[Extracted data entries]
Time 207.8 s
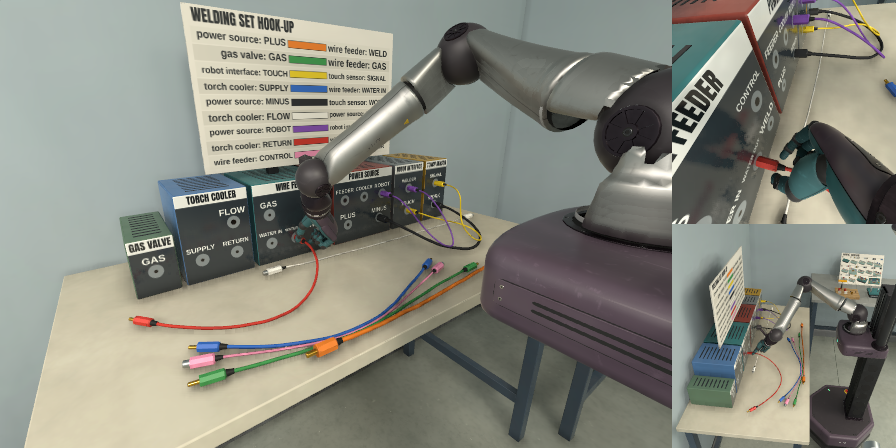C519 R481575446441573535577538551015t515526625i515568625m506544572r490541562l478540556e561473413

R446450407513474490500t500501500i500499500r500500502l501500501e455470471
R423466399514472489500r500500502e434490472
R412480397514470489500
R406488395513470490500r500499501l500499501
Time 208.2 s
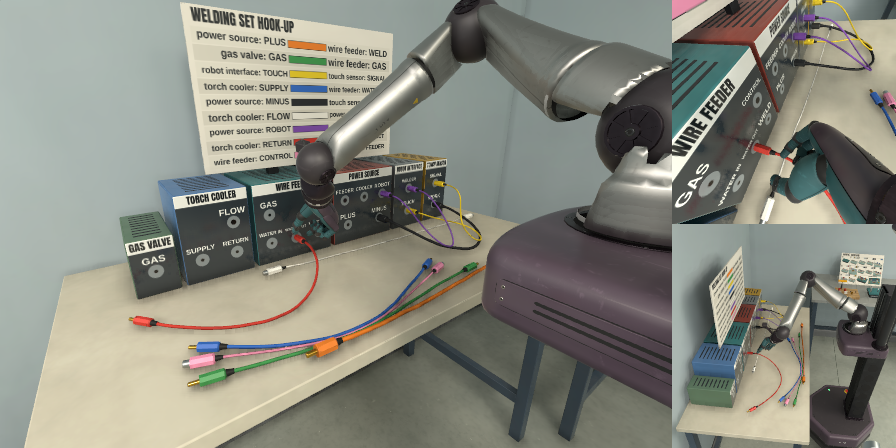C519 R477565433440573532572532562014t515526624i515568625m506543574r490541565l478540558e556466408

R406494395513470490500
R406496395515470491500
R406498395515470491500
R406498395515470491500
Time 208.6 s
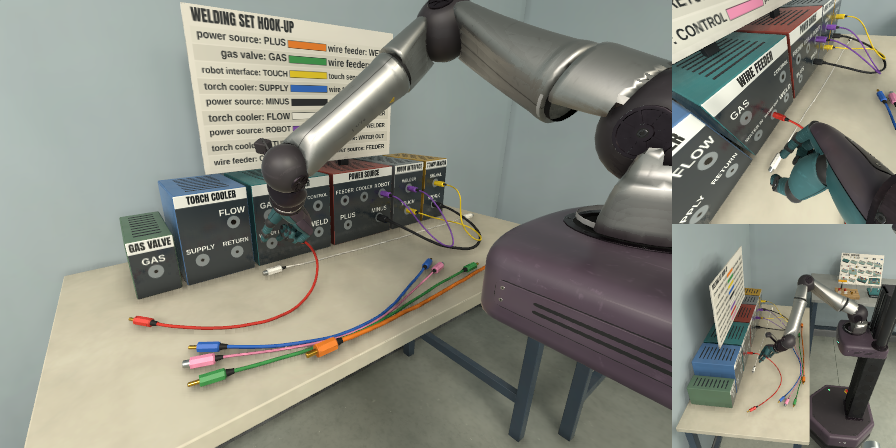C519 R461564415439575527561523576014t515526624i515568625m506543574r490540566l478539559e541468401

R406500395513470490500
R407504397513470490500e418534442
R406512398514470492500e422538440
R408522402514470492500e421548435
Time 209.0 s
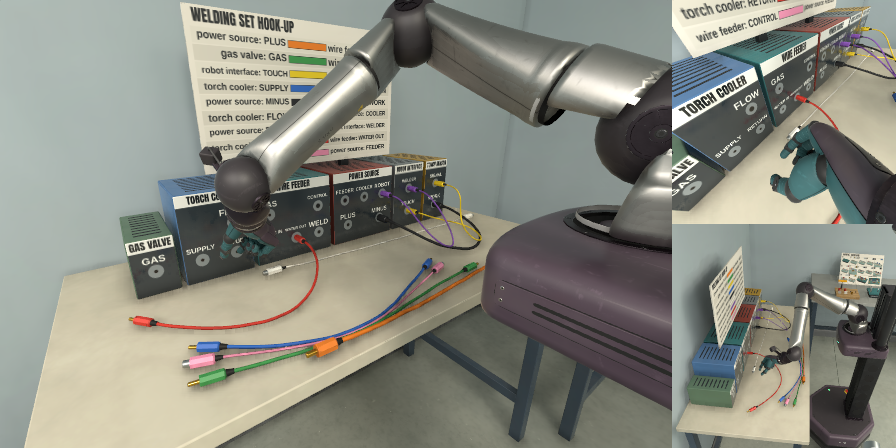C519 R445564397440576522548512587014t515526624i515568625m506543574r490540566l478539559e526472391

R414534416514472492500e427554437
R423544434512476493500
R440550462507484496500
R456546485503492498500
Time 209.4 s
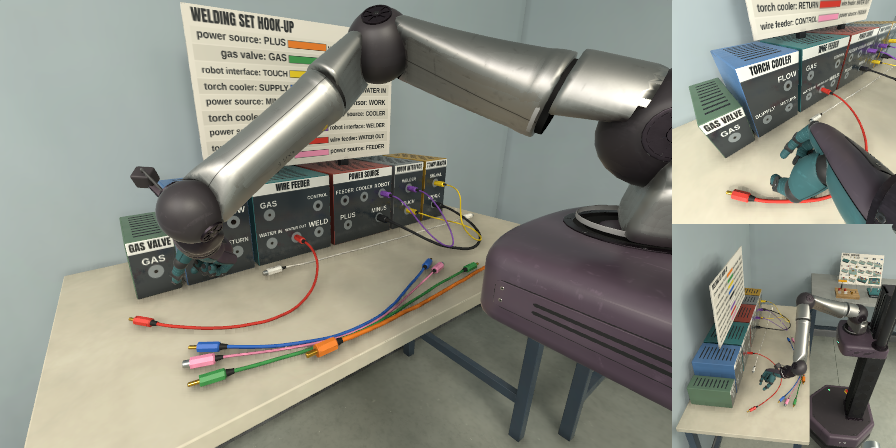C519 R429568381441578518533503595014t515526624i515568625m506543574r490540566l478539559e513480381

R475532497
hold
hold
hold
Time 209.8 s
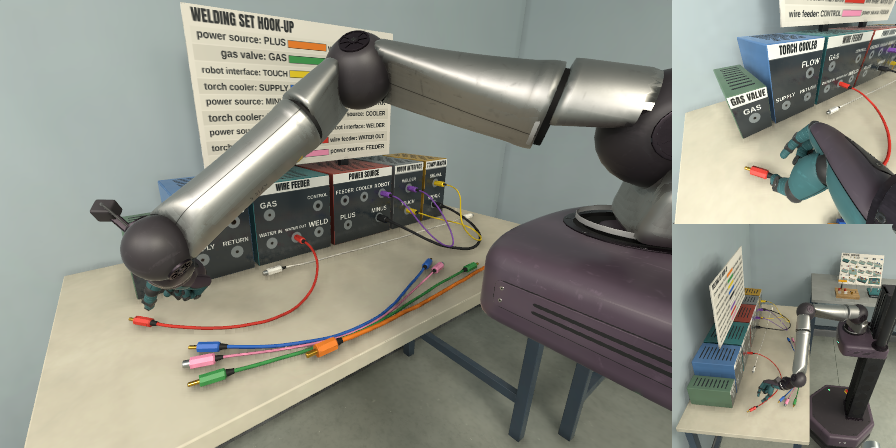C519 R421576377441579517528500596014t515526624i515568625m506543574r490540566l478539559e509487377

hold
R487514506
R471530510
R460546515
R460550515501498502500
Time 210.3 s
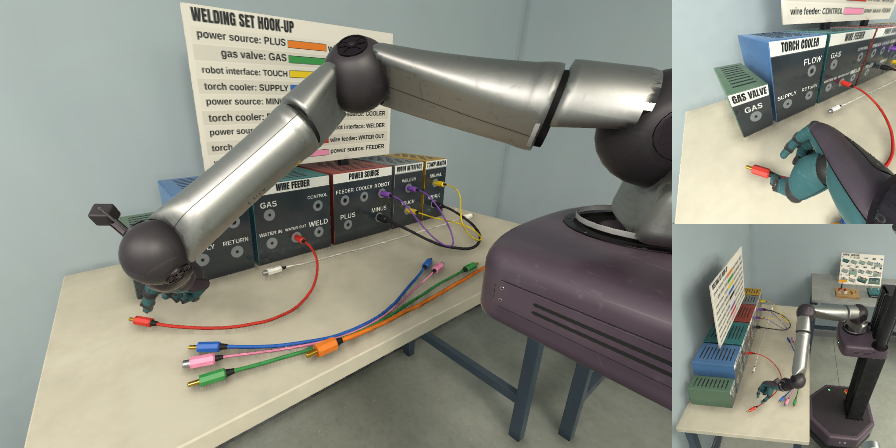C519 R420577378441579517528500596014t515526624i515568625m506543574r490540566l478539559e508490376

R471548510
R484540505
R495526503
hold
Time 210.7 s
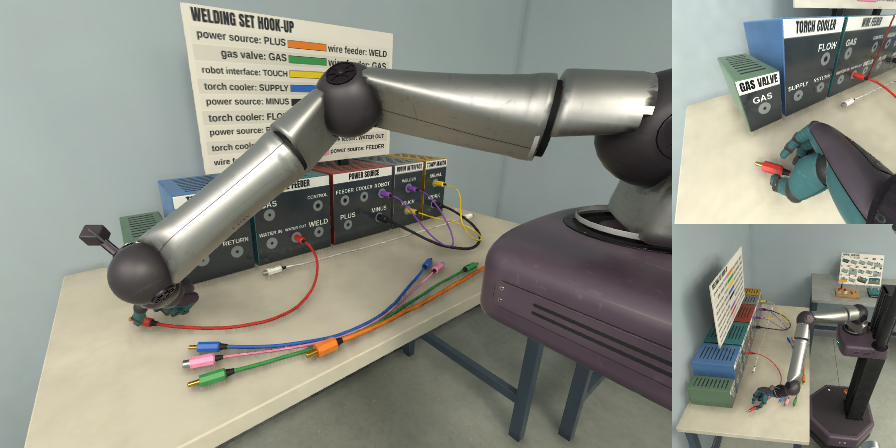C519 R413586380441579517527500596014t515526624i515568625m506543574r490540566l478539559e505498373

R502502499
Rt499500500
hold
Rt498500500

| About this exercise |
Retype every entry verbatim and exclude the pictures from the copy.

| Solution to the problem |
Time 207.8 s
C519 R481575446441573535577538551015t515526625i515568625m506544572r490541562l478540556e561473413

R446450407513474490500t500501500i500499500r500500502l501500501e455470471
R423466399514472489500r500500502e434490472
R412480397514470489500
R406488395513470490500r500499501l500499501
Time 208.2 s
C519 R477565433440573532572532562014t515526624i515568625m506543574r490541565l478540558e556466408

R406494395513470490500
R406496395515470491500
R406498395515470491500
R406498395515470491500
Time 208.6 s
C519 R461564415439575527561523576014t515526624i515568625m506543574r490540566l478539559e541468401

R406500395513470490500
R407504397513470490500e418534442
R406512398514470492500e422538440
R408522402514470492500e421548435
Time 209.0 s
C519 R445564397440576522548512587014t515526624i515568625m506543574r490540566l478539559e526472391

R414534416514472492500e427554437
R423544434512476493500
R440550462507484496500
R456546485503492498500
Time 209.4 s
C519 R429568381441578518533503595014t515526624i515568625m506543574r490540566l478539559e513480381

R475532497
hold
hold
hold
Time 209.8 s
C519 R421576377441579517528500596014t515526624i515568625m506543574r490540566l478539559e509487377

hold
R487514506
R471530510
R460546515
R460550515501498502500
Time 210.3 s
C519 R420577378441579517528500596014t515526624i515568625m506543574r490540566l478539559e508490376

R471548510
R484540505
R495526503
hold
Time 210.7 s
C519 R413586380441579517527500596014t515526624i515568625m506543574r490540566l478539559e505498373

R502502499
Rt499500500
hold
Rt498500500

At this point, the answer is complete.